The day began with TB worrying about a speech he was due to make to the Trades Union Congress in Brighton about public service reform. It was being set up as something of a ’lion’s den’ moment. The speech was never delivered: the first attack on the Twin Towers in New York took place as we put the finishing touches to it in a hotel suite overlooking a calm and beautiful sea. The day ended with TB back in London directing the UK end of a global crisis management response, which would subsequently see the domestic side of his job dwarfed by the consequences of the attacks.

The Burden of Power
charts in sometimes minute detail what happened around TB on September 11, and every day thereafter: the initial response, the globetrotting diplomacy as the case for action was built, the decision to use military force to remove the Taliban regime in Afghanistan, a war still going on in somewhat different form today. Then not long afterwards the war in Iraq, undoubtedly the most difficult and the most controversial decision of the Blair government. In military terms, the wars were successful and, in terms of meeting the initial objectives, relatively swift. The Taliban fell. Saddam fell. But we all know that is only part of the story. The Taliban were toppled, but never really went away. Afghanistan remains far from secure, with perilous consequences for the region. Saddam was toppled, but after the initial celebrations, chaos ensued, and the controversy over the decision to commit troops to action did not disappear with the dictator those troops brought down. The stated purpose of the action was to remove what the government believed to be a growing threat from Saddam’s WMD programme. Of course Saddam’s long and wretched history of rule, his brutality, the wars he started, his defiance of the UN, these were all factors. But the answer to the specific question ‘Why Iraq, why now?’ was his continued development of a WMD programme, and the post-9/11 threat the US, the UK and others believed this posed. The fact that the weapons did not materialise in Iraq after Allied troops entered the country merely fuelled the controversy, unsurprisingly, over the original decision.

The Burden of Power
seems a fitting title for a book dominated by Tony Blair’s handling of these events. See the front covers of the four volumes and you see first a young and vibrant Opposition leader, then a young and jubilant prime minister taking the reins of power with an enormous landslide and huge goodwill, then a prime minister beginning to age as always they do – but still smiling – and finally, on the front of this volume, the Burden of Power. These were momentous decisions, taken amid enormous pressure and often with much else going on. It is why, though I disagree with his politics and oppose many of the things he has done, I have respect for the fact that the current prime minister, David Cameron, does the job he does. The pressures are unique to that post. Only five people alive today know what they are.

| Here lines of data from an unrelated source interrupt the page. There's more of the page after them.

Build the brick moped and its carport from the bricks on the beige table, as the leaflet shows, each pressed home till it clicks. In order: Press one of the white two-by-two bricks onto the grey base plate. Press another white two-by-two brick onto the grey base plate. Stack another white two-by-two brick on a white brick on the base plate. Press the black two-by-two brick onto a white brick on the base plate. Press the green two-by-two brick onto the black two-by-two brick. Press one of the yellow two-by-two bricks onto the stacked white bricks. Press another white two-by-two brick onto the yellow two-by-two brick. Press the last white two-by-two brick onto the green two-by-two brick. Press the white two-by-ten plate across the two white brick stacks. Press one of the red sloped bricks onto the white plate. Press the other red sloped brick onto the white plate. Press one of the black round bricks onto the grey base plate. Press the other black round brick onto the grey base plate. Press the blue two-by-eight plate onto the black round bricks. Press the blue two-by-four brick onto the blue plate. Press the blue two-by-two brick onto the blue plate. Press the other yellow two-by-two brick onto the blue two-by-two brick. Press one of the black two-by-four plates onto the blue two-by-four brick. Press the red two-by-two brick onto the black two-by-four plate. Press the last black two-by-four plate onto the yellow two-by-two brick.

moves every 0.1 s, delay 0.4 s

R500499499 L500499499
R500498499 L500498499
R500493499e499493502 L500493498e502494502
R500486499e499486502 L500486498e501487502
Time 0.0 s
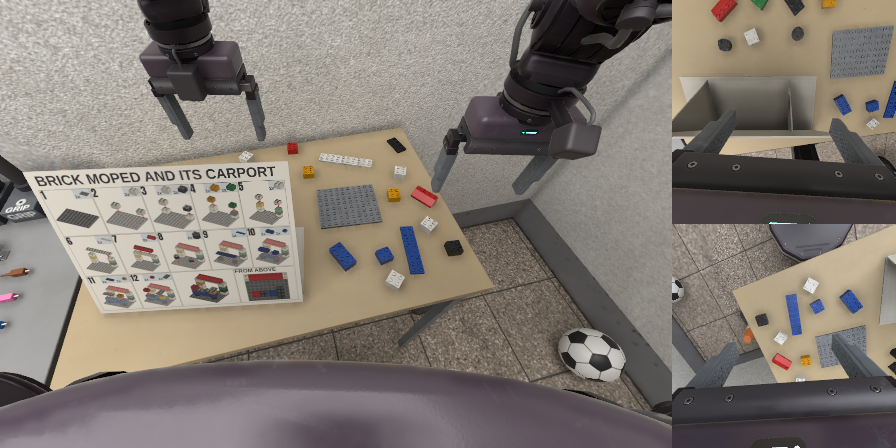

When I was asked by a newspaper to choose a defining photograph, as part of the enormous ‘a decade on’ coverage of September 11, I opted not for the obvious ones, but for a photo of TB sitting alongside John Monks, the general secretary of the TUC. Minutes earlier, John had said to me that it was on days like this that you realised the enormity of the responsibility that goes with the prime minister’s job. The picture was used in
The Blair Years
, the extracts of my diaries published in 2007, and I have used it again in the first plate section of this volume too. TB looks focused and distracted at the same time. I know him well enough to see that his mind is whirring, thinking through the many things he will need to deal with once he has announced to the Congress that he must head back to London – his brief statement on events in the US, his expression of solidarity, his warning that the extremism behind the attacks had to be confronted, and his announcement that he would not be making the speech led to his first and last full standing ovation from a TUC event. John Monks meanwhile, also someone in a leadership position, is looking empathetically at TB, sensing the additional burdens falling on the shoulders of the man sitting next to him.